The approval was based on the results of a 115-patient clinical trial, called TRITON2. Similar to the PROFOUND trial, TRITON2 enrolled men with alterations in a host of DNA repair genes, the largest group of which was those with BRCA2 mutations. All the men in the trial were treated with rucaparib.
According to data presented last year—and similar to what was seen in PROFOUND—men with BRCA2 alterations were most likely to respond to the PARP inhibitor. Of the 62 men with BRCA2 alterations, nearly 45% had a tumor response. And, in more than half of these men, the response lasted for at least 6 months.
Overall, Dr. Karzai said, it does appear that BRCA2 alterations “really do drive the benefit” of PARP inhibitors among men with metastatic prostate cancer. “I think we’re really seeing that in these trials.”
Making Treatment Choices: Olaparib or Rucaparib?
Often, when multiple drugs are approved for the same—or in this case, a very similar—use, the side effects associated with each drug can help doctors decide which therapy is best for each patient. Overall, Dr. Sartor explained, there aren’t notable differences in the types or severity of the side effects caused by olaparib and rucaparib.
And although most patients seem to handle the side effects caused by both drugs relatively well, he continued, they can cause substantial problems, including anemia, severe drops in white blood cell count, nausea, and vomiting. Dr. Karzai also pointed to the risk of myelodysplastic syndrome, a disorder that affects the formation of blood cells in the bone marrow and that has been seen in a very small percentage of patients treated with PARP inhibitors. “These drugs definitely require close monitoring [of patients],” Dr. Sartor said.
One potential advantage of rucaparib over olaparib could be the eventual availability of a blood test, called a liquid biopsy, that can identify men with BRCA1 or BRCA2 alterations (as well as other genetic alterations) who are candidates for the drug. This liquid biopsy, called FoundationOne Liquid CDx, is currently being evaluated by FDA and a decision on its approval is expected soon, according to a spokesperson for Foundation Medicine, which manufactures the test.

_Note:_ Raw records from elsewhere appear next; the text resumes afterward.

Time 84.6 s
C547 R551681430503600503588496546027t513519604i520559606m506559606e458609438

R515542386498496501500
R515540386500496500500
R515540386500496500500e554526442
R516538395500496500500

One reason that’s important, Dr. Karzai explained, also comes back to the fact that prostate cancer so often spreads to the bones. Because bone metastases are often hard and dense, she said, biopsies of these sites are “notorious for not having enough tissue to do standard genetic sequencing.” In addition to tissue quantity, there are also issues with the type of tissue that comes from the biopsy and its quality. “There a lot of variables that can make it difficult,” she added.
The PROFOUND trial provides a case in point: In nearly one-third of tissue samples collected from more than 4,000 men screened as possible participants for the trial, the genetic test used wasn’t able to determine whether the specific genetic alterations were present in 31% of patients. Even with a liquid biopsy, ensuring the routine testing of patients for the presence of alterations in DNA repair genes will likely be the biggest barrier to oncologists’ adoption of these drugs in everyday patient care, Dr. Sartor believes.
The above was received in a National Cancer Institute (NCI) Post dated June 12th.